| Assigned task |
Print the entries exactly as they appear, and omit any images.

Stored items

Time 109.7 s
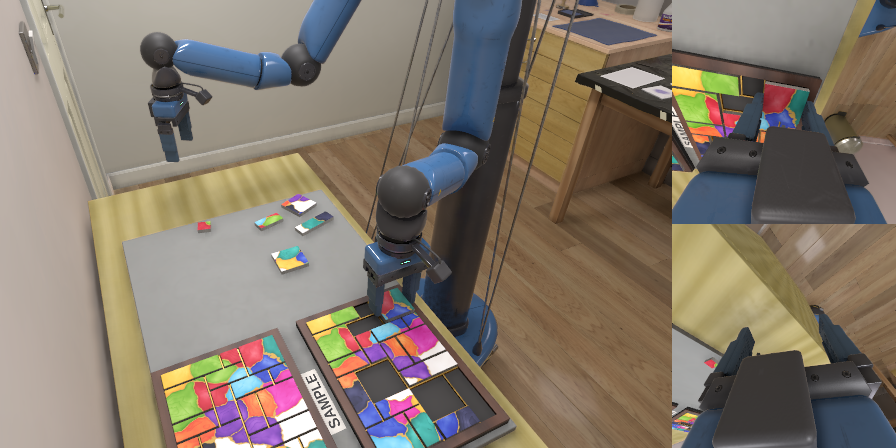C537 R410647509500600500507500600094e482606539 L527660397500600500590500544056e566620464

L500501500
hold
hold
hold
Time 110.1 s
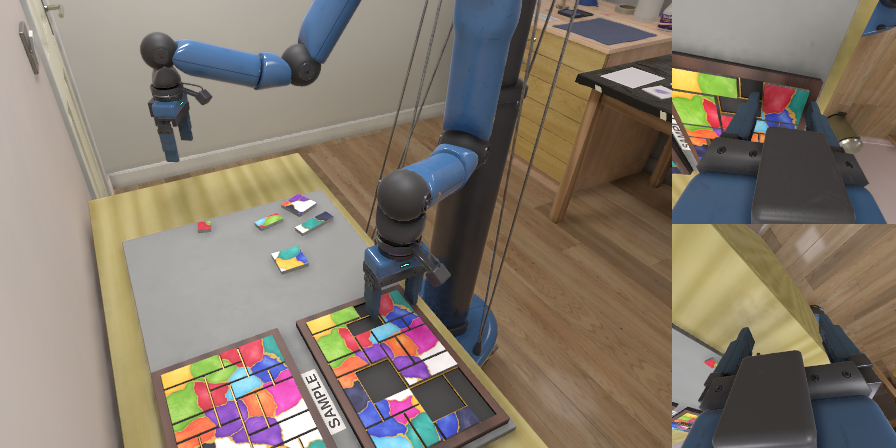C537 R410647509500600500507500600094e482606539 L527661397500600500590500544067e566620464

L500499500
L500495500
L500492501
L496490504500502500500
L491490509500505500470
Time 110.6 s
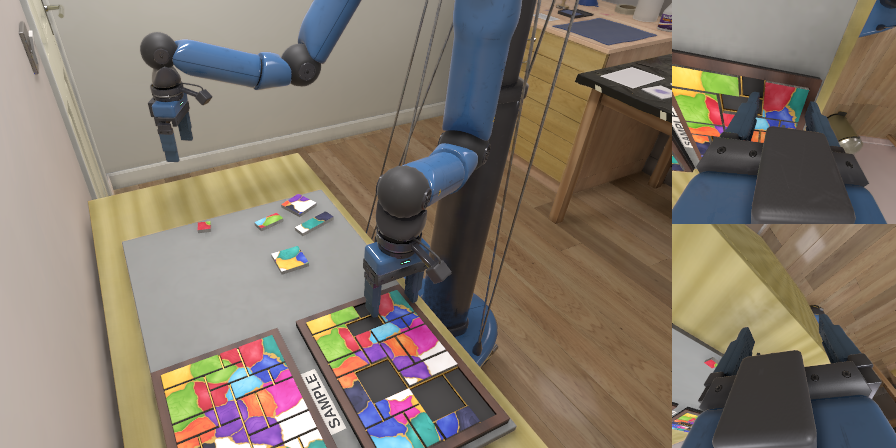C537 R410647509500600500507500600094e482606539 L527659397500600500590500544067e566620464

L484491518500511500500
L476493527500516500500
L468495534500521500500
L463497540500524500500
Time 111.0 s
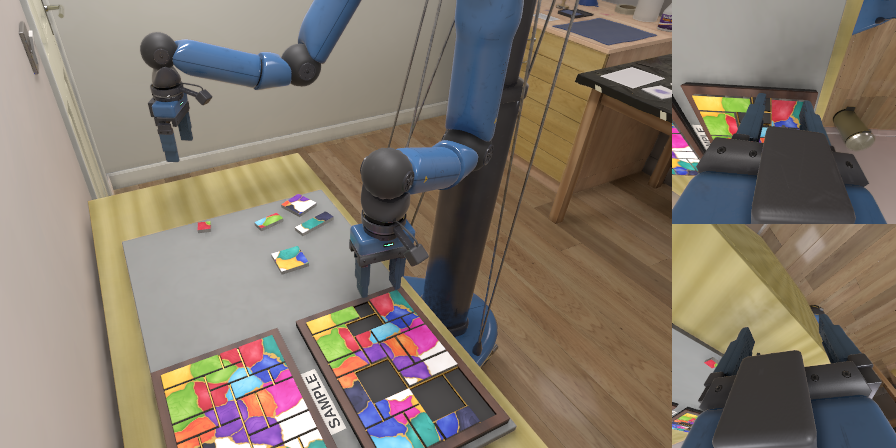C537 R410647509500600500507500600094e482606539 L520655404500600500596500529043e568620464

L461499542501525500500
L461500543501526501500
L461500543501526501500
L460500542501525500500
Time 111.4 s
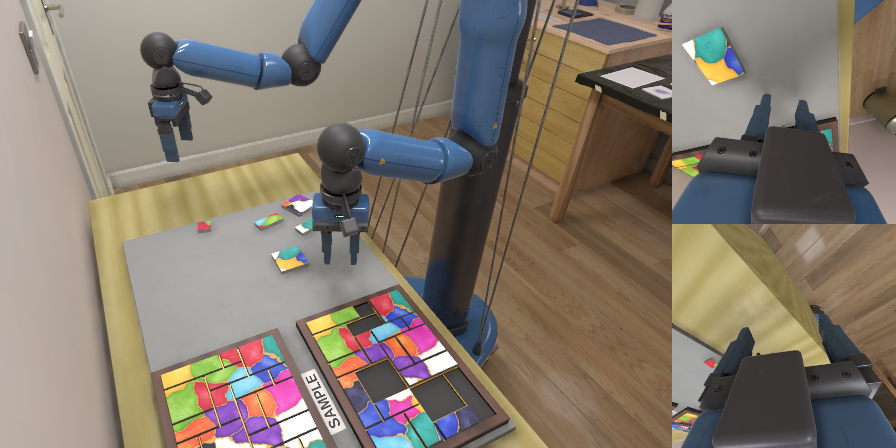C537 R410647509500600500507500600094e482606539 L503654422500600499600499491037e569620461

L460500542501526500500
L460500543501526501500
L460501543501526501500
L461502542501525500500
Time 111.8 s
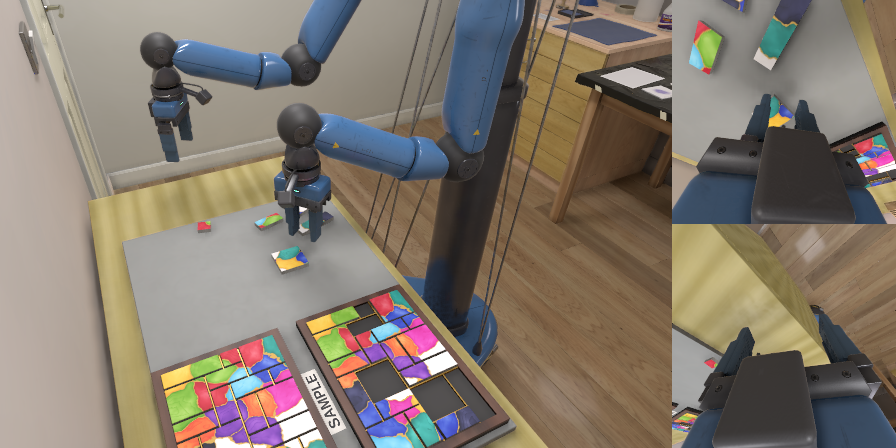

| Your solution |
Time 109.7 s
C537 R410647509500600500507500600094e482606539 L527660397500600500590500544056e566620464

L500501500
hold
hold
hold
Time 110.1 s
C537 R410647509500600500507500600094e482606539 L527661397500600500590500544067e566620464

L500499500
L500495500
L500492501
L496490504500502500500
L491490509500505500470
Time 110.6 s
C537 R410647509500600500507500600094e482606539 L527659397500600500590500544067e566620464

L484491518500511500500
L476493527500516500500
L468495534500521500500
L463497540500524500500
Time 111.0 s
C537 R410647509500600500507500600094e482606539 L520655404500600500596500529043e568620464

L461499542501525500500
L461500543501526501500
L461500543501526501500
L460500542501525500500
Time 111.4 s
C537 R410647509500600500507500600094e482606539 L503654422500600499600499491037e569620461

L460500542501526500500
L460500543501526501500
L460501543501526501500
L461502542501525500500
Time 111.8 s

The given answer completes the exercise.